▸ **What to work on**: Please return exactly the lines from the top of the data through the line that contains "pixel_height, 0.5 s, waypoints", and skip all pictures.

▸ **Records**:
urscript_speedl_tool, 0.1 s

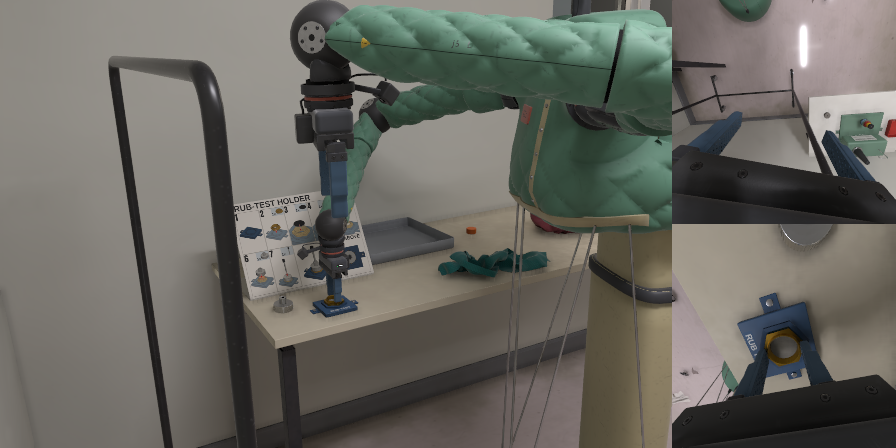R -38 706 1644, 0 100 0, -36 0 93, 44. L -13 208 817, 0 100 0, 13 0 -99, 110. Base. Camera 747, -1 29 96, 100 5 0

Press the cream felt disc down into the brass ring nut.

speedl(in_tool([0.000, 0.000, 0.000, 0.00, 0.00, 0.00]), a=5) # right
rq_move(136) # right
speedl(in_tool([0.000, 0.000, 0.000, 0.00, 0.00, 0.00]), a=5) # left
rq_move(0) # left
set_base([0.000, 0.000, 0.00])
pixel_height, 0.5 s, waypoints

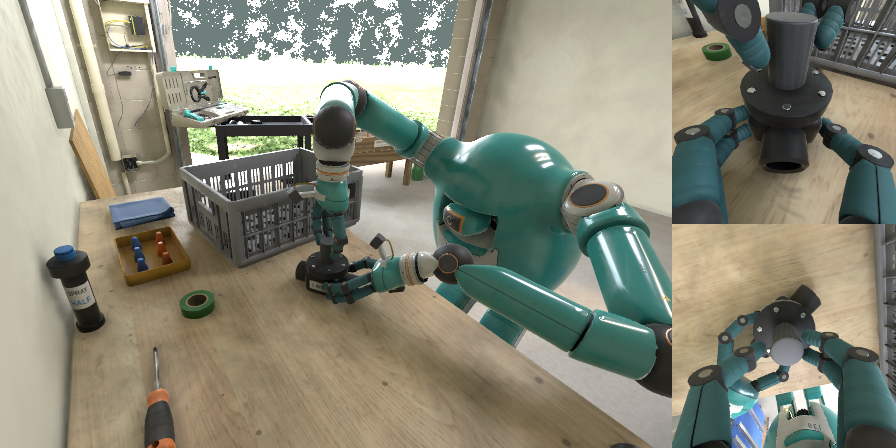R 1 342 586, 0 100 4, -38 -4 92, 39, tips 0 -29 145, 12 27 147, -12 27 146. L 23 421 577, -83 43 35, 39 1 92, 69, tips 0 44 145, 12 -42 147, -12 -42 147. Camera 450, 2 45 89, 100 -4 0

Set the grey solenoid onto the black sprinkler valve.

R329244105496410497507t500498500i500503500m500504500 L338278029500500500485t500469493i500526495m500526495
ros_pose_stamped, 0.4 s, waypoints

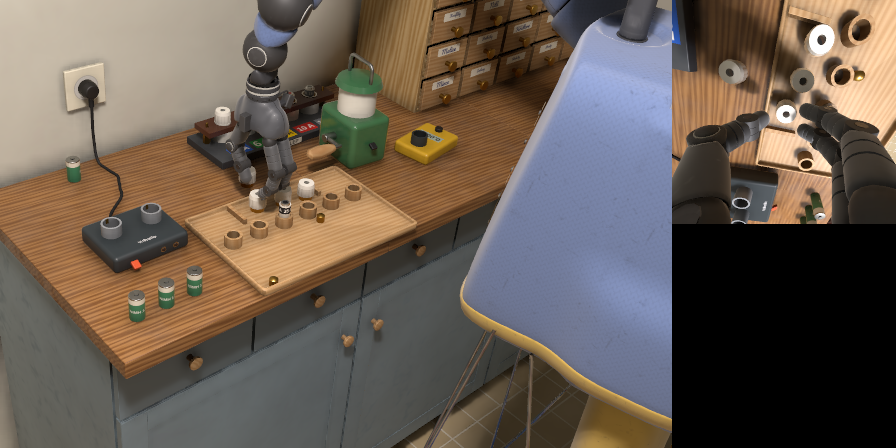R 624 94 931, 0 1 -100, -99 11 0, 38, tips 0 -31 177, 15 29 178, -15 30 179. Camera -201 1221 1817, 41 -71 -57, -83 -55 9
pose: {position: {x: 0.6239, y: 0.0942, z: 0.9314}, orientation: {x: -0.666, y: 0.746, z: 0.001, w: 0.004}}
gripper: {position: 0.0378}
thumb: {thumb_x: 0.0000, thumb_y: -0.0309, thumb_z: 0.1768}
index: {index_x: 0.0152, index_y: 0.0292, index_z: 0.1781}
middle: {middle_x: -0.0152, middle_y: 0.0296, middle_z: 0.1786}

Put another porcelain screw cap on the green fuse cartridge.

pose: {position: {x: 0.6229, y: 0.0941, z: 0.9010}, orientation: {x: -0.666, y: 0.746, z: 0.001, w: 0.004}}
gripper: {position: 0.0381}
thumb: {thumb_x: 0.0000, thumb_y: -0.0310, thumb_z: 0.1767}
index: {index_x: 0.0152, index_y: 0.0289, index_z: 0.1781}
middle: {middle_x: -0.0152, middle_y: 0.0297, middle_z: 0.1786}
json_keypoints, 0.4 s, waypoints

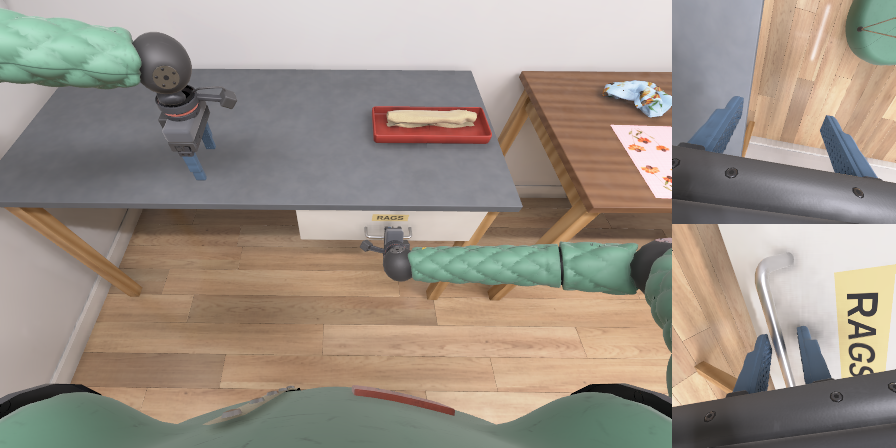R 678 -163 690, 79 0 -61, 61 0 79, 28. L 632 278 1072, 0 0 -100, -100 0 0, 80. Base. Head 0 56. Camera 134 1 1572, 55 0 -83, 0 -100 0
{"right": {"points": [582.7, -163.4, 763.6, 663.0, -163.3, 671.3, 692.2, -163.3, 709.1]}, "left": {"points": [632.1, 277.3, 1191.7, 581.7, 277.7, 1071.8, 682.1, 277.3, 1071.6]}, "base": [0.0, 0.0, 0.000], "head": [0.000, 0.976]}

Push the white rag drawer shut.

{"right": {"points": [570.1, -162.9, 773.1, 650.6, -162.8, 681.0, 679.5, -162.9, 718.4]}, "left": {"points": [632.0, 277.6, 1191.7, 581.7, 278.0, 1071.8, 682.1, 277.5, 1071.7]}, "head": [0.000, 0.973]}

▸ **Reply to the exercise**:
urscript_speedl_tool, 0.1 s

R -38 706 1644, 0 100 0, -36 0 93, 44. L -13 208 817, 0 100 0, 13 0 -99, 110. Base. Camera 747, -1 29 96, 100 5 0

Press the cream felt disc down into the brass ring nut.

speedl(in_tool([0.000, 0.000, 0.000, 0.00, 0.00, 0.00]), a=5) # right
rq_move(136) # right
speedl(in_tool([0.000, 0.000, 0.000, 0.00, 0.00, 0.00]), a=5) # left
rq_move(0) # left
set_base([0.000, 0.000, 0.00])
pixel_height, 0.5 s, waypoints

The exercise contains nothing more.